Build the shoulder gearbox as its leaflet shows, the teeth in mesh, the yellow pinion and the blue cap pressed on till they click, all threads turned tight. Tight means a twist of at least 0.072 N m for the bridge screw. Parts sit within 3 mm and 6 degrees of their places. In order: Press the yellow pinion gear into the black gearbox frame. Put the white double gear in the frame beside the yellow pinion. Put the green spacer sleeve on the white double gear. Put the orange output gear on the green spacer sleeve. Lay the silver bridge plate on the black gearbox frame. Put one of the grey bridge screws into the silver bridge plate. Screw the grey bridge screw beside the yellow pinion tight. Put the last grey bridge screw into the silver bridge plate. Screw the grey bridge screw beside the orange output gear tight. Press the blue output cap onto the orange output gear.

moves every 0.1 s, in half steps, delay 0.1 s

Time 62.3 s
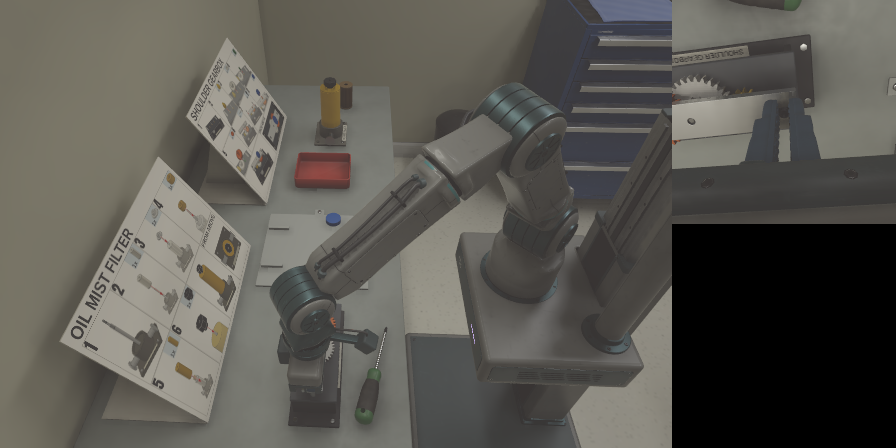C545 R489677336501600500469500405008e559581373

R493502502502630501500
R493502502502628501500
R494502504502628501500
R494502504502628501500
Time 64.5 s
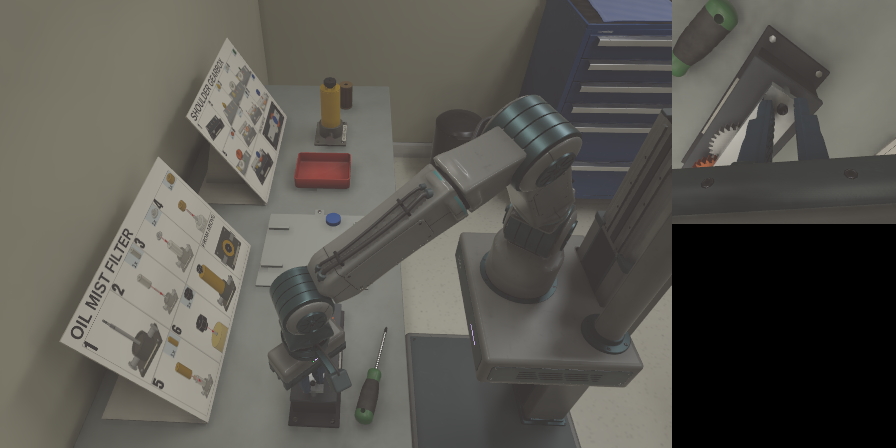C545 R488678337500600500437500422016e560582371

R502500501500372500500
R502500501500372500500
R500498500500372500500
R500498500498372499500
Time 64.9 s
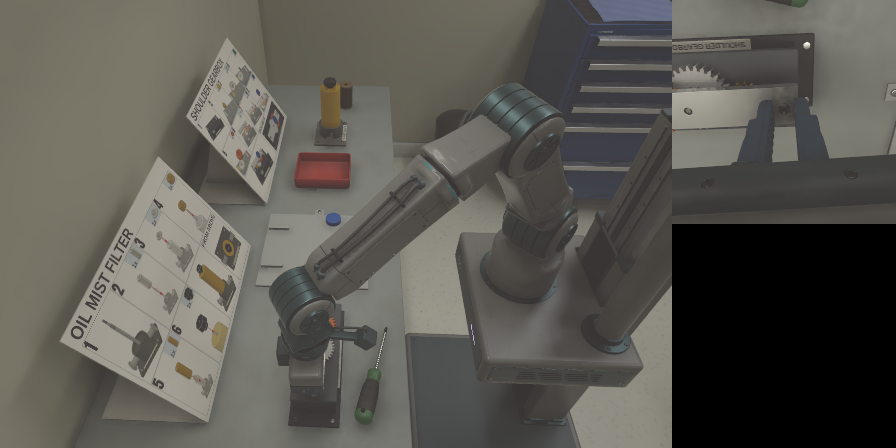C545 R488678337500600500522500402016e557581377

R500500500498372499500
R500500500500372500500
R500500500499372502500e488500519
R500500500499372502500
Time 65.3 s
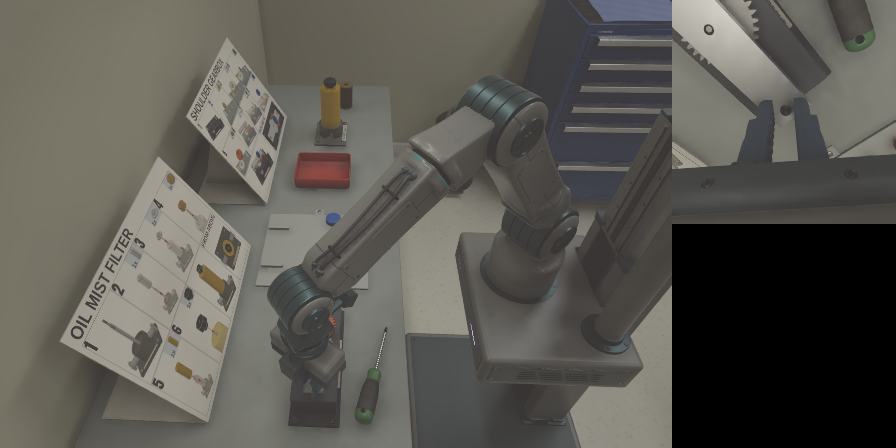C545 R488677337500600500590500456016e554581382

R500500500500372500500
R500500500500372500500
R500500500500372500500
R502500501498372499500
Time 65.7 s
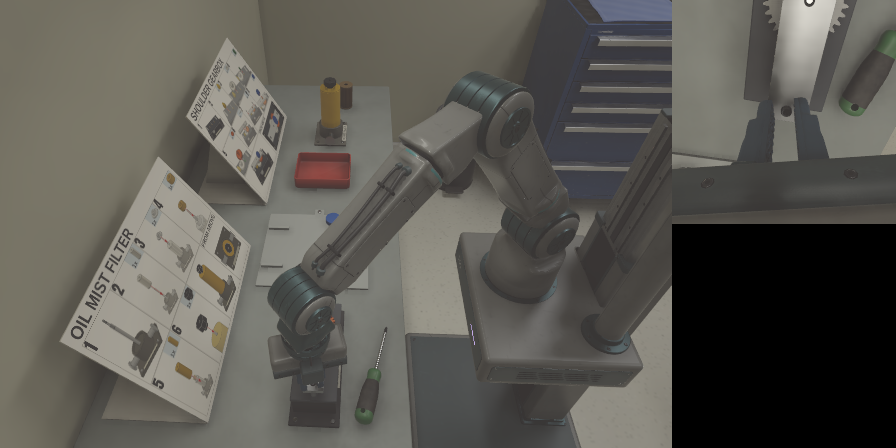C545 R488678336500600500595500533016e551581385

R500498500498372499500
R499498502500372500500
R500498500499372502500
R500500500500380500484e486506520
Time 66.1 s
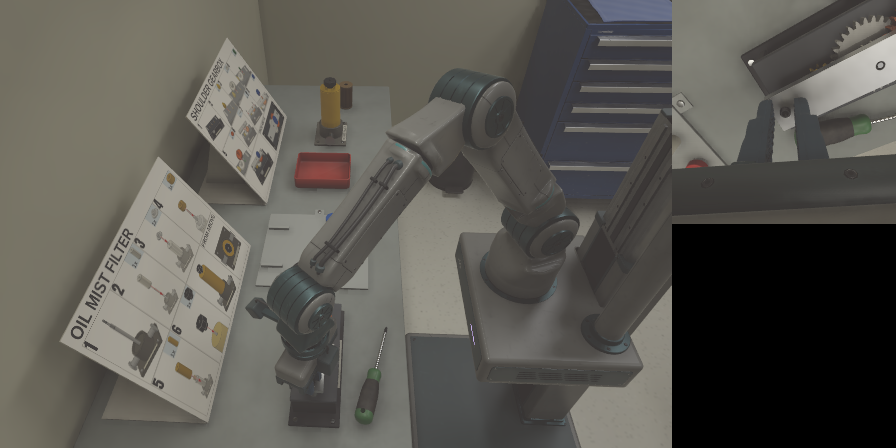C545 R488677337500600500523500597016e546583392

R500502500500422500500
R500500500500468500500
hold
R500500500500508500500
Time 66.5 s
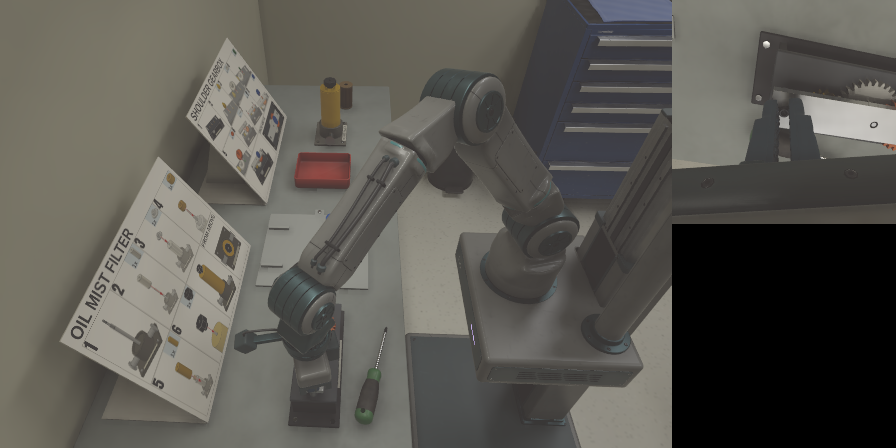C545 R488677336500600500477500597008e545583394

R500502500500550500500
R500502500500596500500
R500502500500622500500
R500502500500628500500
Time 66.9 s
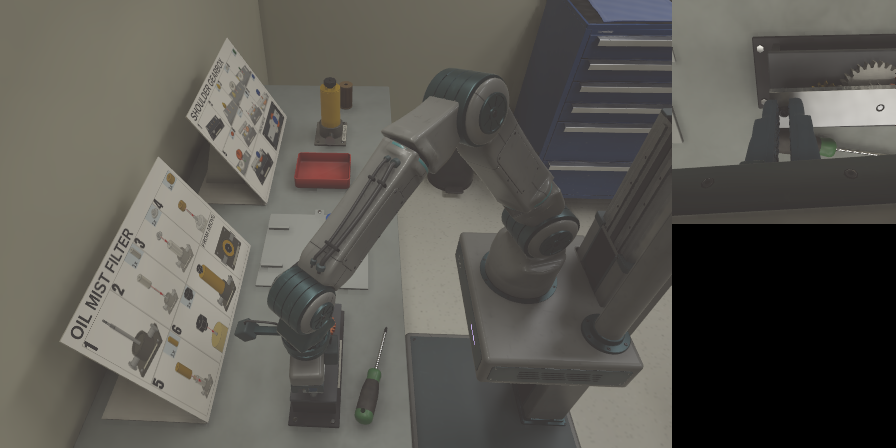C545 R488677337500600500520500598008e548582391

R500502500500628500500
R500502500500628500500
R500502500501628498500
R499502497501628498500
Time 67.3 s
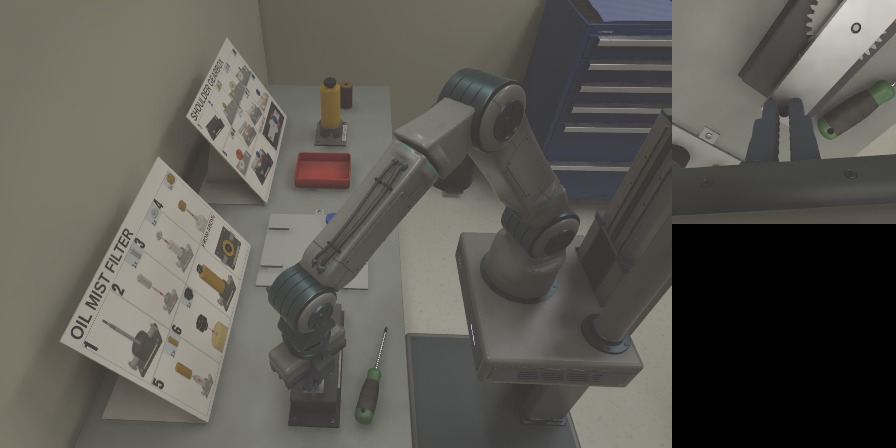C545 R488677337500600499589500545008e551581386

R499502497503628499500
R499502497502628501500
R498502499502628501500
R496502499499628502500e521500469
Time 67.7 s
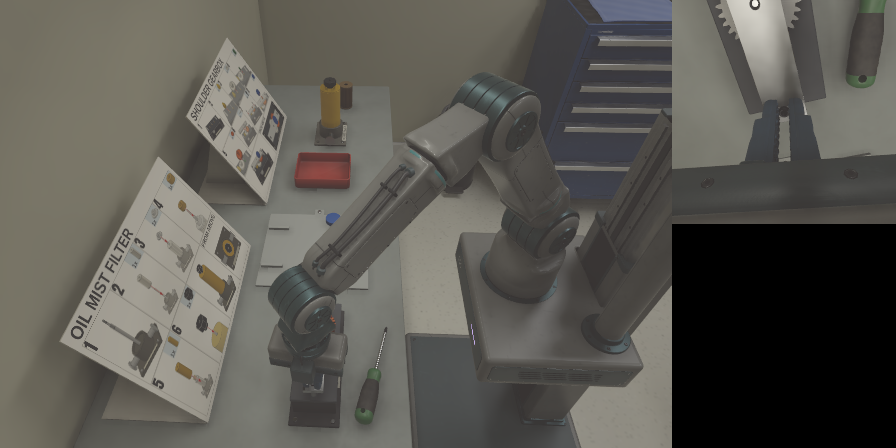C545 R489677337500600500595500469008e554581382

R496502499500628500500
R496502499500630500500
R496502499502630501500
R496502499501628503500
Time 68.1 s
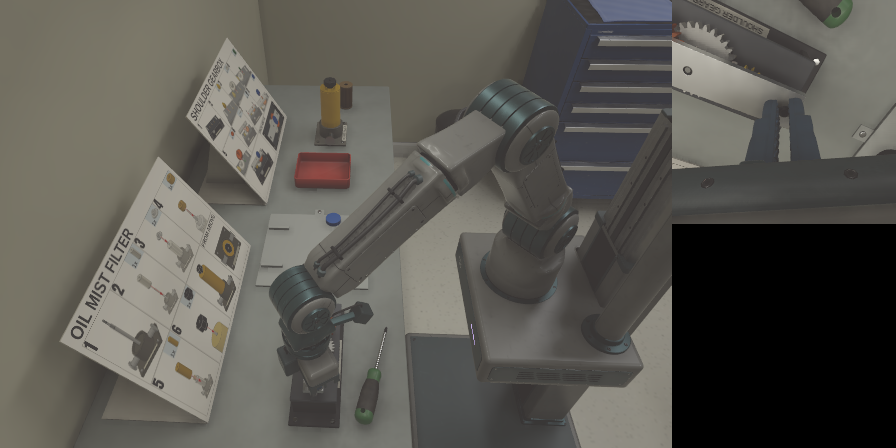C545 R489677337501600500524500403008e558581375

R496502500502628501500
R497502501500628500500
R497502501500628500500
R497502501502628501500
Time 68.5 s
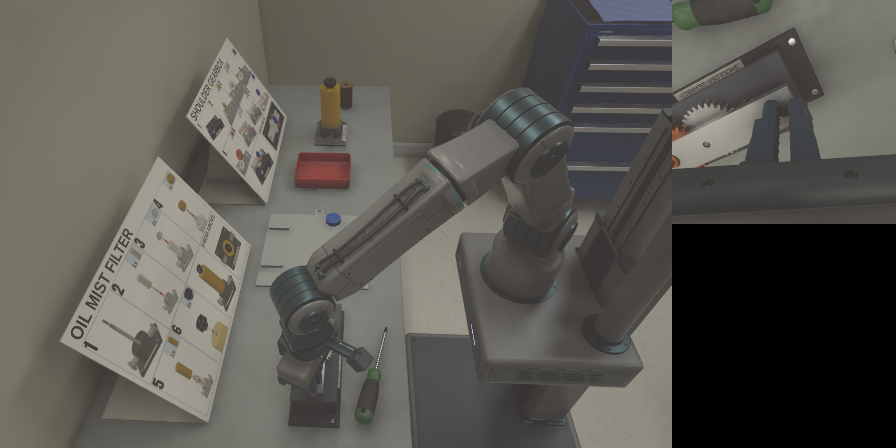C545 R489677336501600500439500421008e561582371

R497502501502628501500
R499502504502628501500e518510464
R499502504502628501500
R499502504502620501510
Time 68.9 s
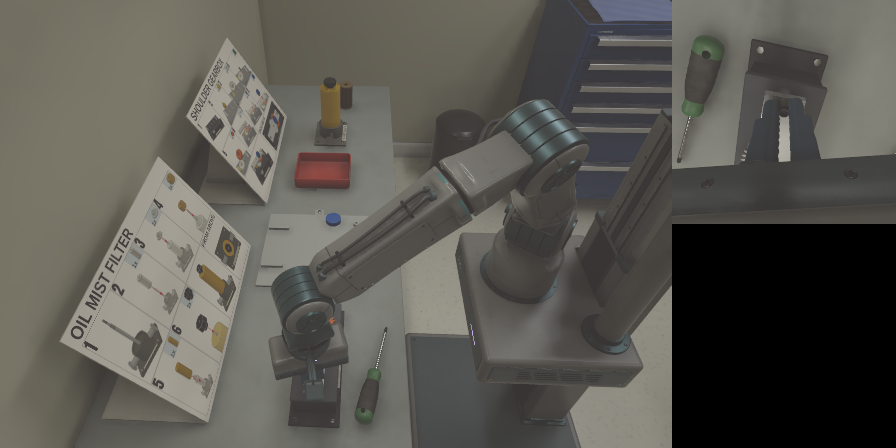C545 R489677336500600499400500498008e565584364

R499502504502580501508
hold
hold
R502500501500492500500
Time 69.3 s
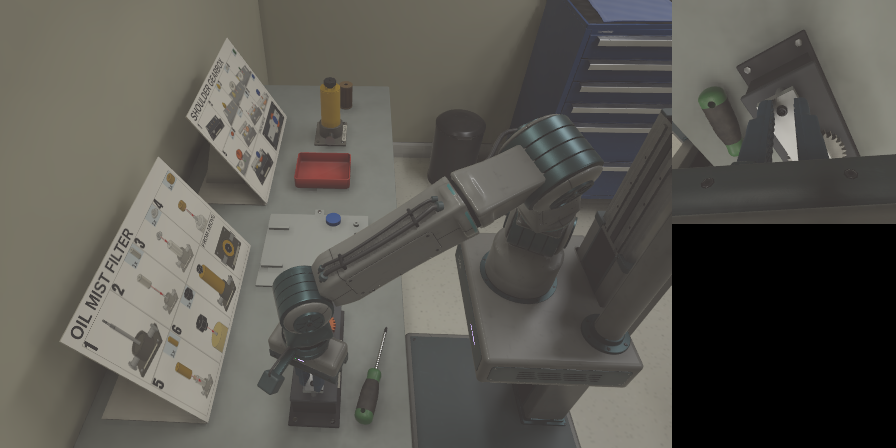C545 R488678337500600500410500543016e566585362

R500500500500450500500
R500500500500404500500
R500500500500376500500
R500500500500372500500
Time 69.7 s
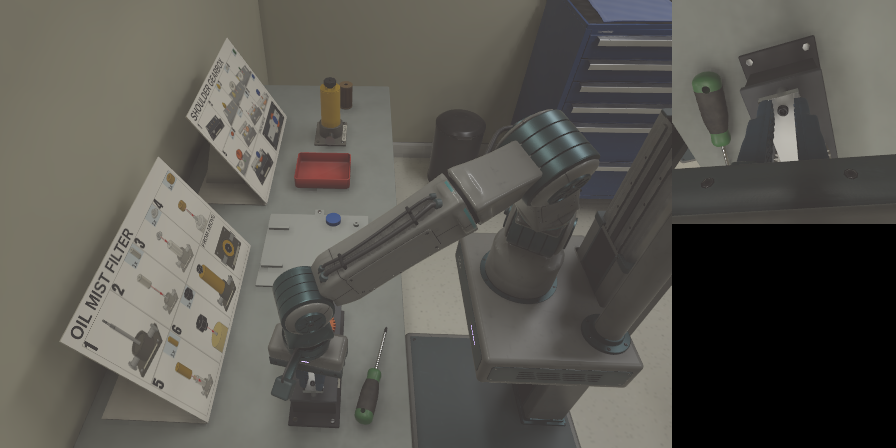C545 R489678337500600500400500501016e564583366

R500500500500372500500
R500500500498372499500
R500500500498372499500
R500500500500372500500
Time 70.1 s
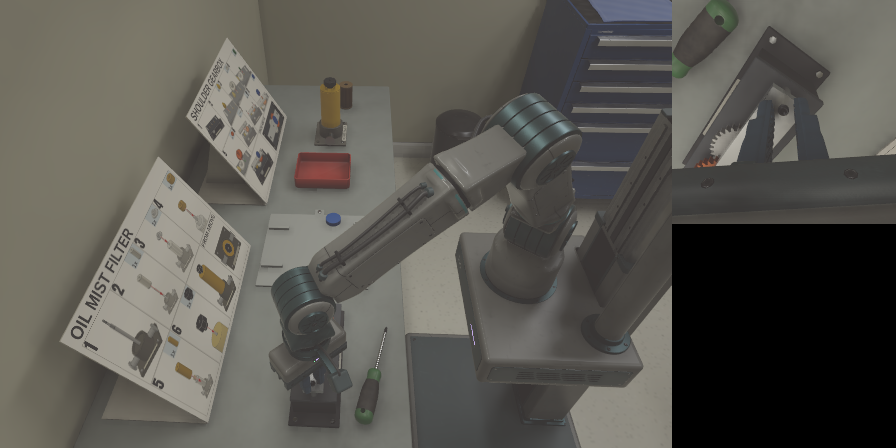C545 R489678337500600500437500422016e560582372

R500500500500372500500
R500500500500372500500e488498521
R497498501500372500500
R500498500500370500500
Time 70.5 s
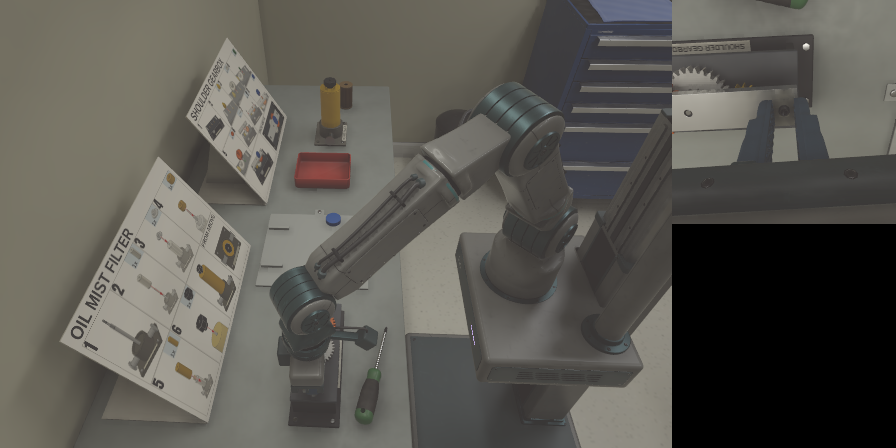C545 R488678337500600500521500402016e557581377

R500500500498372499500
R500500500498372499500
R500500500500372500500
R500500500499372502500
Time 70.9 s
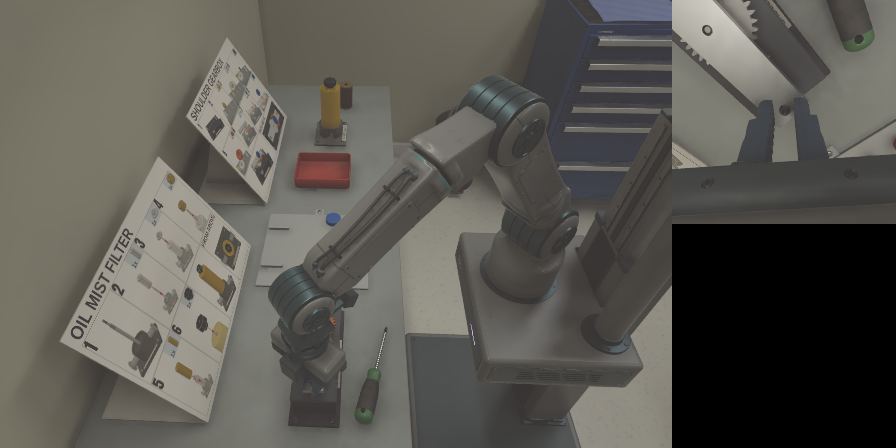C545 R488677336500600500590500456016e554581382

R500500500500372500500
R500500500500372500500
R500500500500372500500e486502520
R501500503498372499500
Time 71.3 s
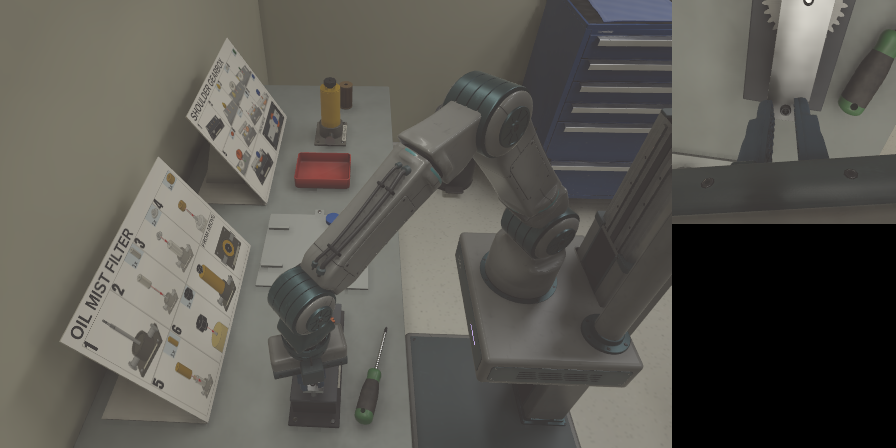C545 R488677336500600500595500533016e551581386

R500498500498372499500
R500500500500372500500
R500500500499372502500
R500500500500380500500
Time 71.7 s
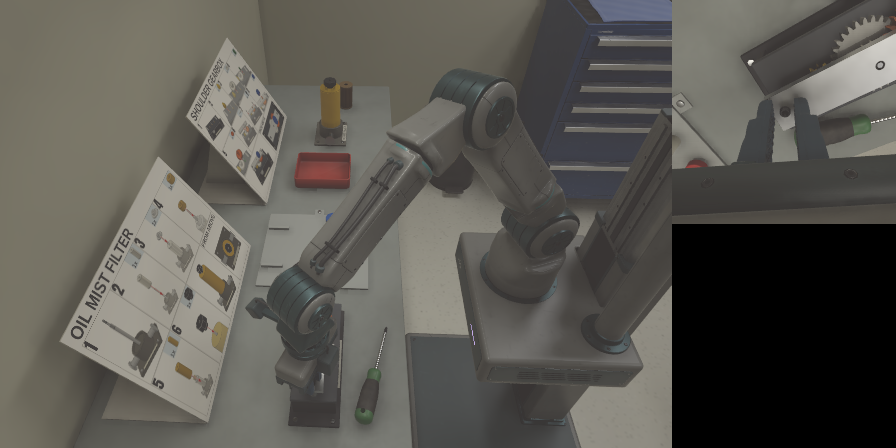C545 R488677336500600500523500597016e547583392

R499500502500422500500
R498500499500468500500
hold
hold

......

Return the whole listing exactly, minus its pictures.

Build the shoulder gearbox as its leaflet shows, the teeth in mesh, the yellow pinion and the blue cap pressed on till they click, all threads turned tight. Tight means a twist of at least 0.072 N m for the bridge screw. Parts sit within 3 mm and 6 degrees of their places. In order: Press the yellow pinion gear into the black gearbox frame. Put the white double gear in the frame beside the yellow pinion. Put the green spacer sleeve on the white double gear. Put the orange output gear on the green spacer sleeve. Lay the silver bridge plate on the black gearbox frame. Put one of the grey bridge screws into the silver bridge plate. Screw the grey bridge screw beside the yellow pinion tight. Put the last grey bridge screw into the silver bridge plate. Screw the grey bridge screw beside the orange output gear tight. Press the blue output cap onto the orange output gear.

moves every 0.1 s, in half steps, delay 0.1 s

Time 62.3 s
C545 R489677336501600500469500405008e559581373

R493502502502630501500
R493502502502628501500
R494502504502628501500
R494502504502628501500
Time 64.5 s
C545 R488678337500600500437500422016e560582371

R502500501500372500500
R502500501500372500500
R500498500500372500500
R500498500498372499500
Time 64.9 s
C545 R488678337500600500522500402016e557581377

R500500500498372499500
R500500500500372500500
R500500500499372502500e488500519
R500500500499372502500
Time 65.3 s
C545 R488677337500600500590500456016e554581382

R500500500500372500500
R500500500500372500500
R500500500500372500500
R502500501498372499500
Time 65.7 s
C545 R488678336500600500595500533016e551581385

R500498500498372499500
R499498502500372500500
R500498500499372502500
R500500500500380500484e486506520
Time 66.1 s
C545 R488677337500600500523500597016e546583392

R500502500500422500500
R500500500500468500500
hold
R500500500500508500500
Time 66.5 s
C545 R488677336500600500477500597008e545583394

R500502500500550500500
R500502500500596500500
R500502500500622500500
R500502500500628500500
Time 66.9 s
C545 R488677337500600500520500598008e548582391

R500502500500628500500
R500502500500628500500
R500502500501628498500
R499502497501628498500
Time 67.3 s
C545 R488677337500600499589500545008e551581386

R499502497503628499500
R499502497502628501500
R498502499502628501500
R496502499499628502500e521500469
Time 67.7 s
C545 R489677337500600500595500469008e554581382

R496502499500628500500
R496502499500630500500
R496502499502630501500
R496502499501628503500
Time 68.1 s
C545 R489677337501600500524500403008e558581375

R496502500502628501500
R497502501500628500500
R497502501500628500500
R497502501502628501500
Time 68.5 s
C545 R489677336501600500439500421008e561582371

R497502501502628501500
R499502504502628501500e518510464
R499502504502628501500
R499502504502620501510
Time 68.9 s
C545 R489677336500600499400500498008e565584364

R499502504502580501508
hold
hold
R502500501500492500500
Time 69.3 s
C545 R488678337500600500410500543016e566585362

R500500500500450500500
R500500500500404500500
R500500500500376500500
R500500500500372500500
Time 69.7 s
C545 R489678337500600500400500501016e564583366

R500500500500372500500
R500500500498372499500
R500500500498372499500
R500500500500372500500
Time 70.1 s
C545 R489678337500600500437500422016e560582372

R500500500500372500500
R500500500500372500500e488498521
R497498501500372500500
R500498500500370500500
Time 70.5 s
C545 R488678337500600500521500402016e557581377

R500500500498372499500
R500500500498372499500
R500500500500372500500
R500500500499372502500
Time 70.9 s
C545 R488677336500600500590500456016e554581382

R500500500500372500500
R500500500500372500500
R500500500500372500500e486502520
R501500503498372499500
Time 71.3 s
C545 R488677336500600500595500533016e551581386

R500498500498372499500
R500500500500372500500
R500500500499372502500
R500500500500380500500
Time 71.7 s
C545 R488677336500600500523500597016e547583392

R499500502500422500500
R498500499500468500500
hold
hold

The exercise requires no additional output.